Offshore pipeline plans to serve Delfin LNG
OREANDA-NEWS. November 26, 2015. The High Island Offshore System (HIOS), built in the 1970s to bring Gulf of Mexico natural gas to the contiguous US, plans to stop its current services and instead send onshore gas to the proposed Delfin LNG deep water export terminal.
HIOS, owned by Houston-based Genesis Energy, flowed about 1.7 Bcf/d (48mn m?/d) to the US at its peak in 1981, but is now only sending about 62mn cf/d because of declining production in the Gulf of Mexico.
It has applied to the US Federal Energy Regulatory Commission (FERC) for authorization to abandon its 66-mile (106km), 42 inch (107cm) main line and offshore platform in the West Cameron 167 (WC-167) block, among other facilities. WC-167, the northern terminus of HIOS, is about 30 miles (48km) offshore Cameron parish, Louisiana.
HIOS asked FERC to authorize the requests by September 2016 to allow Delfin to come online by the third quarter of 2019 as scheduled.
HIOS will reroute its gathering lines to allow its customers to send gas to the contiguous US via the existing Stingray subsea pipeline. Shippers will still be able to send gas to receipt points at WC-167, which is connected to the Kinetica and TC Offshore systems to take gas onshore.
HIOS said some of its customers have consented to the proposed changes and others are reviewing the matter. It said it is confident that most, if not all, of its customers will agree, rather than face the prospect of paying higher fees to use the increasingly underutilized HIOS system.
Delfin plans to use two existing subsea pipeline systems to significantly reduce costs. It would lease a segment of HIOS and build short laterals from that segment to as many as four moored liquefaction vessels, about 50 miles offshore Cameron parish.

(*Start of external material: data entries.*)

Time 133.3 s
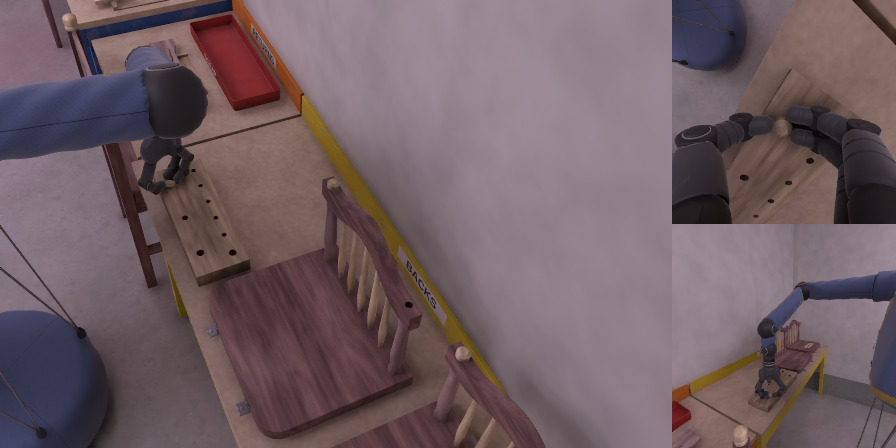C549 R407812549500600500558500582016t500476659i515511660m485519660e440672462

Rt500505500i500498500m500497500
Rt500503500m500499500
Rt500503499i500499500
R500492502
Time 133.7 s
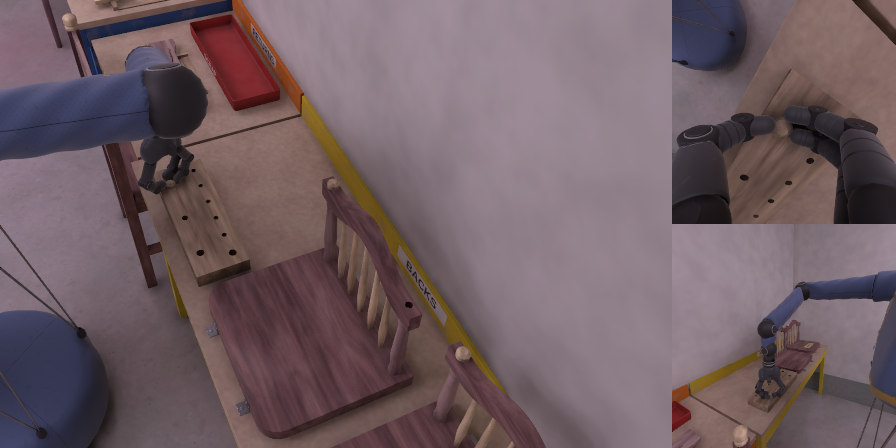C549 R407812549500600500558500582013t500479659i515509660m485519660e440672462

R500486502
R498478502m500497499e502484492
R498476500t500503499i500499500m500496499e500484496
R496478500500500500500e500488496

To access to onshore gas, Delfin's parent company, Fairwood Peninsula Energy, previously bought from Canadian midstream company Enbridge the abandoned 42-inch (107cm) diameter, 30-mile U-T Offshore System (UTOS), which extends from Cameron parish to WC-167.
HIOS plans to disconnect its main line from WC-167 and install 700 feet (213m) of new pipeline to connect with UTOS. The proposed changes would be regulated the US Maritime Administration (Marad). Delfin has already applied to Marad for construction authorization.
Delfin would have combined baseload capacity of up to 8mn t/yr, equivalent to 1.1 Bcf/d (31mn m?/d) of gas, reaching full production in the third quarter of 2022. It could be expanded to 13mn t/yr.
Delfin has signed preliminary liquefaction deals with Brazil's BTG Pactual Commodities and Lithuania's state-owned Litgas.